Мои школьные знания не то чтобы были на нуле, но уж точно оставляли желать лучшего. На вступительных меня попросили:
— Почитайте что-нибудь из Есенина.
— А кто это?!
Дальше — больше.
— Каких современных художников знаете?
Пришли на память Кукрыниксы, где-то я слышал это имя. Меня спрашивают:
— Хороший художник?
— Хороший!
— Один?
— А что, их трое, что ли, должно быть?!
Тем не менее преподаватели что-то во мне разглядели и приняли. Правда, взяли на кукольное отделение, о чем я даже постеснялся сказать родителям. Начался учебный год, и тут уж мне стало стыдно из-за собственного невежества. Налег на учебу, стал наверстывать. Видно, мои успехи были неплохими, так как после экзаменов потрясающий педагог Борис Райкин (царствие ему небесное) поставил перед руководством училища вопрос о моем переводе на отделение актеров драмтеатра. Педсовет сказал решительное «нет»: на кукольном отделении и так не хватает ребят. Но я хотел играть на сцене.
Как раз в тот момент мама прислала деньги на костюм. Но костюм я не купил, на эти деньги поехал в Новосибирск показываться в театральное училище.
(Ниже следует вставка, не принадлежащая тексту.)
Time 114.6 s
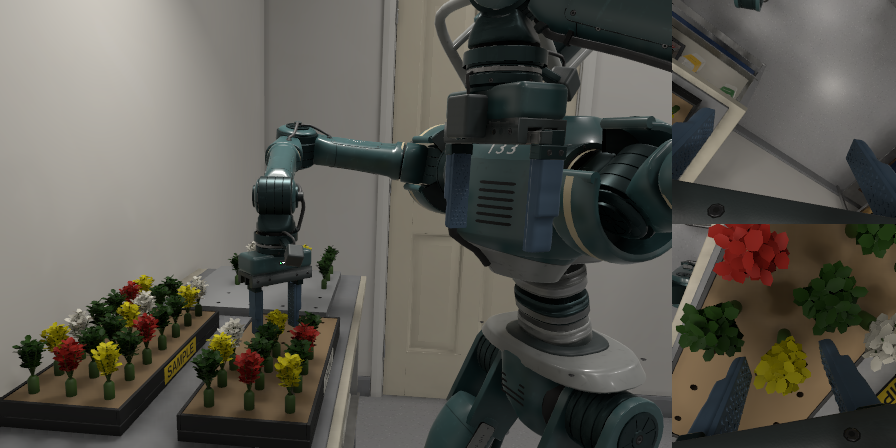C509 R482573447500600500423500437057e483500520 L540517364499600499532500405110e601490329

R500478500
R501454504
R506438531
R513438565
Меня прослушали и сказали:
— Берем на курс актеров драмтеатра.
— Хорошо, съезжу в Иркутск, заберу свои документы и вещи.
Но не судьба мне была поучиться в одном учебном заведении с Вовкой Машковым и Леной Шевченко. Когда объявил в Иркутске, что перевожусь в Новосибирск, мне ответили: «Переведешься, но здесь — с кукольника на актера драмтеатра. Только не уезжай». И я остался.
Выпускался со спектаклями «Годы странствий», «Женитьба Фигаро». На всю жизнь запомнил, как сдавал экзамен по гриму. Требовалось не просто придумать себе другую внешность, но и сыграть в этом виде отрывок. Педагог дал всем полный карт-бланш: что хотите, то и делайте. Однокурсники клеили чеховскую бородку, надевали пенсне, а я пошел дальше: дерзнул появиться в образе Отелло. Сам смастерил на сцене альков — супружеское ложе, которое закрывали французские шторы. Всю ночь проспал в папильотках, в них и в училище поехал, натянув на голову лыжную шапку, чтобы не пугать людей в транспорте. В гримерной посмотрел в зеркало: на голове появилось нечто, отдаленно напоминающее шевелюру венецианского мавра. Мужского костюма шекспировских времен не нашлось, надел длинное женское платье.
По собственной задумке на сцену, где меня уже ждала Дездемона, я проходил через весь зал. Экзаменаторы об этом не знали и заложили ручки дверей из фойе шваброй, чтобы никто не мешал. Я дернул раз, другой, от отчаяния заорал, налег на дверь и... швабра разлетелась на куски. В зал ввалился разъяренным, пролетел на сцену, буквально бросился на партнершу: «Молилась ли ты на ночь?..» — и едва дождавшись ответа, стал ее душить. Преподаватели и зрители хохотали, хватались за животы, мешая мне играть трагедию. А я так вошел в раж, что не слышал их и продолжал играть со всей серьезностью, едва не рыдая.